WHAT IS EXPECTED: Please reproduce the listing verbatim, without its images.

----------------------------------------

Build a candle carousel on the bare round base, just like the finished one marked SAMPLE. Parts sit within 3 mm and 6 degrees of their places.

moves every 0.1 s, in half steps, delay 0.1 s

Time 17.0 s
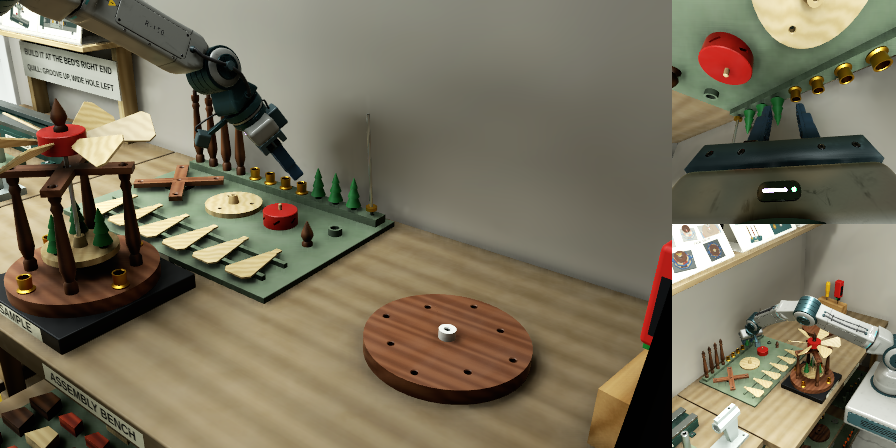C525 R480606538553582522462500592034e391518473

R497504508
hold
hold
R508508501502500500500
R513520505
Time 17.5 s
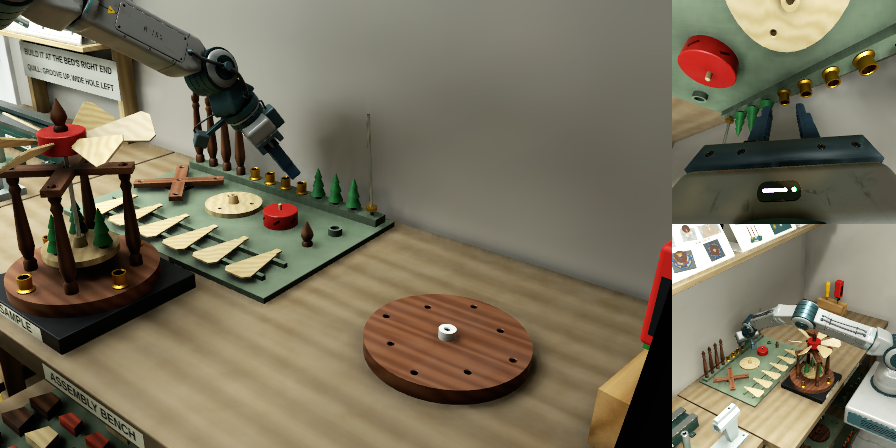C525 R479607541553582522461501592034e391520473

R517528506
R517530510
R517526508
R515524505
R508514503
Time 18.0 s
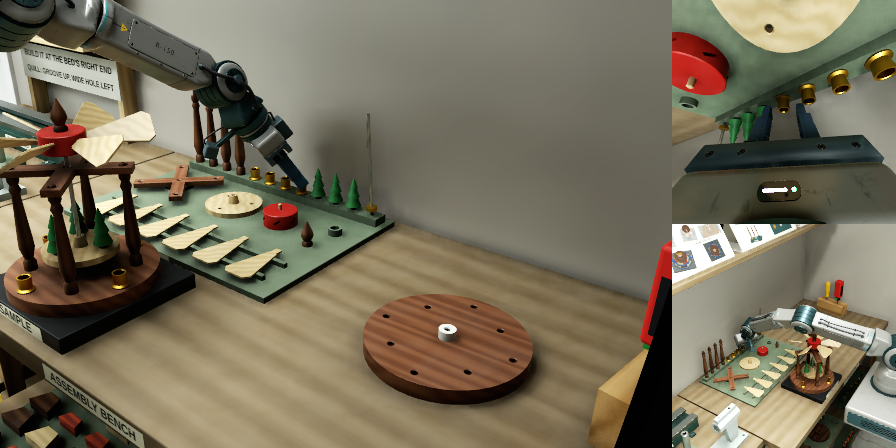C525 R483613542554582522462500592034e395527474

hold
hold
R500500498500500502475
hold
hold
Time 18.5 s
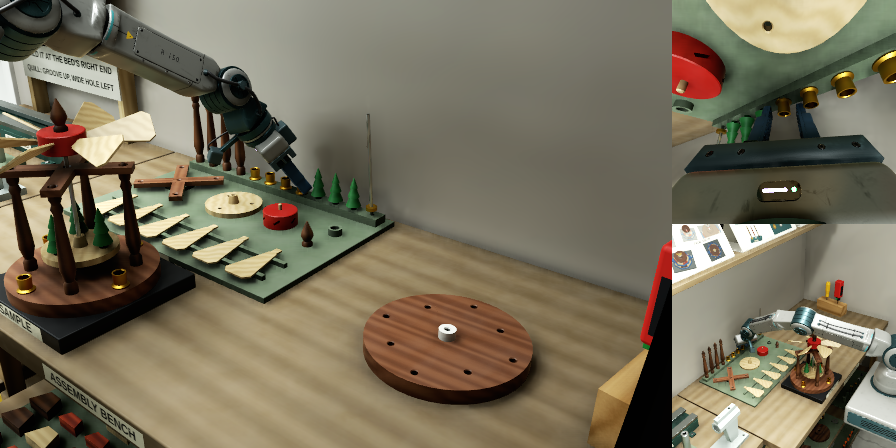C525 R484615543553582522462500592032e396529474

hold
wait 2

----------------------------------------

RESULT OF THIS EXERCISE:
Build a candle carousel on the bare round base, just like the finished one marked SAMPLE. Parts sit within 3 mm and 6 degrees of their places.

moves every 0.1 s, in half steps, delay 0.1 s

Time 17.0 s
C525 R480606538553582522462500592034e391518473

R497504508
hold
hold
R508508501502500500500
R513520505
Time 17.5 s
C525 R479607541553582522461501592034e391520473

R517528506
R517530510
R517526508
R515524505
R508514503
Time 18.0 s
C525 R483613542554582522462500592034e395527474

hold
hold
R500500498500500502475
hold
hold
Time 18.5 s
C525 R484615543553582522462500592032e396529474

hold
wait 2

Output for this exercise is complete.